An illustration of a potential climate service product for the wheat sector based on categorical events (terciles, in our case) is presented in Fig. 6. It shows the calibrated forecast of multi-annual averaged SPEI6 (Fig. 6a) and HMDI3 (Fig. 6b) for the hindcast period 2014–2018 initialized in November 2013 along with the corresponding observational values (Fig. 6c, d). In addition, we display the time series of the multi-annual predictions produced for each period and the correspondence between predictions and reanalysis over three durum wheat harvesting areas in Italy: Jesi (Fig. 6e, f), Ravenna (Supplementary Fig. 17a, b) and Foggia (Supplementary Fig. 17c, d). The three locations are selected by choosing the grid point in which each of the region falls. These areas were identified by the stakeholders in the EU H2020-MED-GOLD project to be among the leading regions used for the production of durum wheat in Italy and have also become, along with rest of the Mediterranean regions, prone to increasing temperatures and more frequent and intense extreme events such as droughts and heatwaves3. Figures 6a–d presents the predicted likelihood map (in %) of the most likely tercile (labeled as below-normal, normal and above-normal) of observed drought and heatwave occurrences using the indices corresponding to the wheat harvesting season (Supplementary Fig. 1) and for the regions where calibrated forecasts return positive FRPSS. Darker shades of brown (blue), yellow and green (red) correspond to a higher probability of occurrence of the event falling into the lower, middle, and upper tercile category of SPEI6 (HMDI3), respectively. The decadal predictions for both indices show an increase in drought (below-normal category) and heatwave (above-normal category) events over most of the wheat-growing regions prior to the harvest months for the period 2014–2018. Comparing Fig. 6a, c with Fig. 6b, d, we found a good agreement between forecasted and observed SPEI6 and HMDI3.

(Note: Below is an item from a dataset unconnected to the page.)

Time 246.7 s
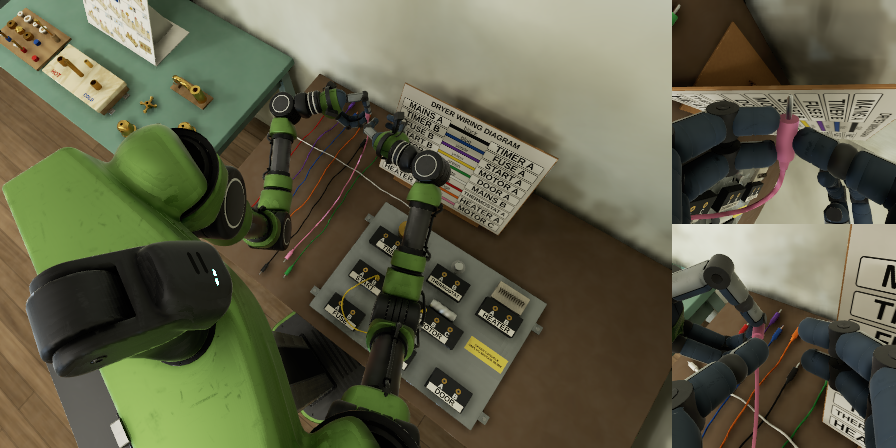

Multi-annual calibrated forecasts using decadal prediction (in gray) for SPEI6 and HMDI3 along with the observed values (in black) for the years 1961–2013 are presented in Fig. 6e and 6f over Jesi, Italy. It communicates probabilistic decadal forecasts in an intuitive way by issuing probabilities using the available ensemble member forecasts. Regarding SPEI6, we found the forecast to be able to predict the transition between the wet and dry conditions and to capture the slow variability of the observed drought conditions over Jesi (Fig. 6e). On the other hand, HMDI3 tends to show an increase in the heat stress events from the early 1990’s (the positive trend in Fig. 6f, with more events at the above-normal category), as found in the observation.

The horizontal brown (blue) and green (red) lines represent the lower and upper tercile limits, which are the 33 and 66 percentiles of the climatological distribution, of SPEI6 (HMDI3). After defining the limits, an estimation of the forecast probabilities of each tercile category, presented in the last row for the forecast years 2014–2018, is carried out by counting the number of ensemble members falling into each category and dividing the count of each category with the total number of ensemble members generated. For instance, for the forecast years 2014–2018 in Fig. 6e, we can see that 28, 12, and 0 out of 40 members fell in the below-normal, normal and above-normal category respectively and hence, a 70, 30, and 0 percent probability event is assigned to the corresponding category for the considered forecast year. The time series and the skill scores for Ravenna and Foggia are presented in Supplementary Fig. 17. In both cases, the decadal forecast performs better than a climatological forecast for both SPEI6 and HMDI3, as evidenced by the positive skill scores.

## Discussion

Decadal climate predictions have been made available for users as a potential source of near-term climate information with the aim of supporting strategic decisions in key socio-economic sectors such as agriculture11,26. The skill assessment performed here reveals that calibrated forecasts are more reliable in predicting SPEI6 and HMDI3 indices than unadjusted forecasts, which confirms that the calibration step is a necessary condition for using decadal climate information in action-oriented climate services. This is in line with previous studies that stressed the need for calibration to provide trustworthy and robust predictions27,28.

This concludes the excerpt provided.